Il le faut pourtant bien puisque tu en meurs... puisque tu en veux mourir... Oh! ne mens pas... Je le sais, tu n’as trouvé que ce moyen pour arracher cette passion de ton cœur; c’est de t’en aller de ce monde avec elle... Eh bien! mon fils, ne meurs pas; comme qu’elle soit, cette Arlésienne maudite, prends-la... Nous te la donnons.

FRÉDERI.

Est-ce possible?... ma mère... mais vous n’y songez pas!... Vous savez bien ce que c’est que cette femme...

ROSE.

Puisque tu l’aimes...

FRÉDERI, très-ému.

Ainsi vraiment, ma mère, vous consentiriez?... Et vous, grand-père, qu’est-ce que vous en dites?... Vous rougissez? vous baissez la tête?

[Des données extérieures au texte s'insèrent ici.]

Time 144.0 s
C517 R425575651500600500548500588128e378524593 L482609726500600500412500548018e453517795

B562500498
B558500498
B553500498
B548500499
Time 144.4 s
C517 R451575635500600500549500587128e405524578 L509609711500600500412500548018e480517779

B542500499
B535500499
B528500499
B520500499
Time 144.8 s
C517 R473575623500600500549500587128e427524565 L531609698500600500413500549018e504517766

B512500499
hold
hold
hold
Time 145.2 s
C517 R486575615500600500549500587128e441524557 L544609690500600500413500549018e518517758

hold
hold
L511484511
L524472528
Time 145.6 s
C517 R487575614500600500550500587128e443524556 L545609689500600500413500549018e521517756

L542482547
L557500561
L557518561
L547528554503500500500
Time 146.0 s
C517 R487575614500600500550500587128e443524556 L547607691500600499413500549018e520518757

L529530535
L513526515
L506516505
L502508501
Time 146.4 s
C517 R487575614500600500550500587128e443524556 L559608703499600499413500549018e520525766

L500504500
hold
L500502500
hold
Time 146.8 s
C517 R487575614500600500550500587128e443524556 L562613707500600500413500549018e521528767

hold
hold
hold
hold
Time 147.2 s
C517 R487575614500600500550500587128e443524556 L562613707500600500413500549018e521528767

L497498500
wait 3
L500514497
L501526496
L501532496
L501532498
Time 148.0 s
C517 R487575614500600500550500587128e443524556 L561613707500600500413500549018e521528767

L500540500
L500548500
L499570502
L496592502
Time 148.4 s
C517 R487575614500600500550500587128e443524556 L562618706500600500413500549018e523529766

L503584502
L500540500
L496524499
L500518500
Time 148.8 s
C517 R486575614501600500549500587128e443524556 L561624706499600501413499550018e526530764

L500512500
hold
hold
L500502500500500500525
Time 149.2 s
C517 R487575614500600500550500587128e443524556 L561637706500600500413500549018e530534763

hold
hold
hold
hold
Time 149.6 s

Ah! le pauvre vieux, comme cela doit lui coûter... Faut-il que vous m’aimiez tous pourtant pour me faire un sacrifice pareil!... Eh bien! non, mille fois non! Je ne l’accepterai pas... Relevez la tête, mes amis, et regardez-moi sans rougir... La femme à qui je donnerai votre nom en sera digne, je vous jure...

SCÈNE VII.

LES MÊMES, VIVETTE, par le fond.

VIVETTE, s’arrêtant timidement.

Pardon... Je vous dérange!...

FRÉDERI, la retenant.

Non... reste... reste... Qu’en dites-vous, grand-père? Je crois que celle-là vous n’aurez pas de honte à l’appeler votre fille...

TOUS.

Vivette!...

VIVETTE.

Moi?...

FRÉDERI, à Vivette, qu’il soutient.

Tu sais ce que tu m’as dit : Le mal qu’une femme m’a fait, il n’y a qu’une femme qui puisse le guérir. Veux-tu être cette femme, Vivette? Veux-tu que je te donne mon cœur? Il est bien malade, bien ébranlé des secousses qu’il a reçues, mais c’est égal! Je crois que si tu t’en mêles, tu viendras à bout de lui? Veux-tu essayer, dis?... (Le père et la mère restent éperdus, les bras tendus vers Vivette d’un air suppliant.)

VIVETTE, se cachant dans le sein de Rose.

Répondez-lui pour moi, marraine.

BALTHAZAR, sanglotant, prend la tête de Fréderi
dans ses mains.

Ah! cher enfant, Dieu te bénisse pour tout le bien que tu me fais!